Though the air conditioner has now become a go-to solution for keeping cool, it is an ecological disaster. Buildings use more than half of the world’s electricity, mostly for temperature maintenance and ventilation, with air cooling accounting for nearly 20 per cent, according to the International Energy Agency (IEA). Last year, it was responsible for 1 gigatonne of CO2 emissions: ironically, technology built to cool is warming the globe.
“Architects are no longer thinking about the environments in their buildings — the air-conditioning engineer does that.”
Those who cannot afford AC are set to suffer the most, and those who can are aggravating the problem. The IEA predicts that energy demand for space cooling could more than triple by 2050, if no action is taken. Yet, Short says, “it is absolutely possible to make comfortable buildings in hot climates with little carbon consequence [but] architects generally pursue badly outdated, late-modern models”.
The glass tower is the most extreme expression of a house “open to the outside”, and most vulnerable to the sun’s rays. The now ubiquitous style took root in the US just after the second world war, with the construction of entirely glass buildings with steel frames. Structures from the 1950s, such as Lever House in New York, were then reproduced around the world regardless of climate, a shiny iteration of the modernist aesthetic known as the International Style. “The idea was to make identical looking buildings for everywhere in the world, and the idea of air conditioning is that you would make every interior the same: cool,” says Short.
The city of Dubai is now known for its glass skyscrapers and air-conditioned malls but it used to stay cool using wind towers — square turrets on the top of a building that would channel air inside via openings on all four sides.
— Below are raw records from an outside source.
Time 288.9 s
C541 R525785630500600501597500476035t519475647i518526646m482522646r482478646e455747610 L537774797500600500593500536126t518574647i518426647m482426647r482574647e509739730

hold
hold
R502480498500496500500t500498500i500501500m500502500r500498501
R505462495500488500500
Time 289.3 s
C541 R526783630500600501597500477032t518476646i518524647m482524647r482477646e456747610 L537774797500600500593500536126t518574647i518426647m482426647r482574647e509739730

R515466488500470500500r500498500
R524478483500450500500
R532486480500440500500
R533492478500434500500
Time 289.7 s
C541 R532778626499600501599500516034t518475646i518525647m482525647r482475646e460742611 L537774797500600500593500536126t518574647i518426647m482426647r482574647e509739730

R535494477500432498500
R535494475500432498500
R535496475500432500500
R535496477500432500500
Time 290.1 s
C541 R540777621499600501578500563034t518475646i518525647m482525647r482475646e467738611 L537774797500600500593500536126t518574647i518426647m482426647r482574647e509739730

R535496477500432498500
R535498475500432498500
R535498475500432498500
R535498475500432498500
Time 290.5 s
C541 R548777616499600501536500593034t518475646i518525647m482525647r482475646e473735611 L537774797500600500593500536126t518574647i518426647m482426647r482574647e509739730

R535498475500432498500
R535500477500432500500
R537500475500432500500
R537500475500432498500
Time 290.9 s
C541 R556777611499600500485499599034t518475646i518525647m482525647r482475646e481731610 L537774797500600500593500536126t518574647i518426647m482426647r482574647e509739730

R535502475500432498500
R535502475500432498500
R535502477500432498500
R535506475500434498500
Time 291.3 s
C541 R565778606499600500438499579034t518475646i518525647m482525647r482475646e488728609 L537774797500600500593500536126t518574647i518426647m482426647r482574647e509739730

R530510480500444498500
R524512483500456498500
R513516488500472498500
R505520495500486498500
In Kenitra, western Morocco, a new train station by Silvio d’Ascia Architecture and Omar Kobbité Architectes is cloaked with a mashrabiya lattice — an element of Islamic architecture that reduces temperatures by creating shade and natural air ventilation. “The objective was to reduce air conditioning as much as possible [and] give the building an identity that recalls traditional architecture,” says architect Omar Kobbité.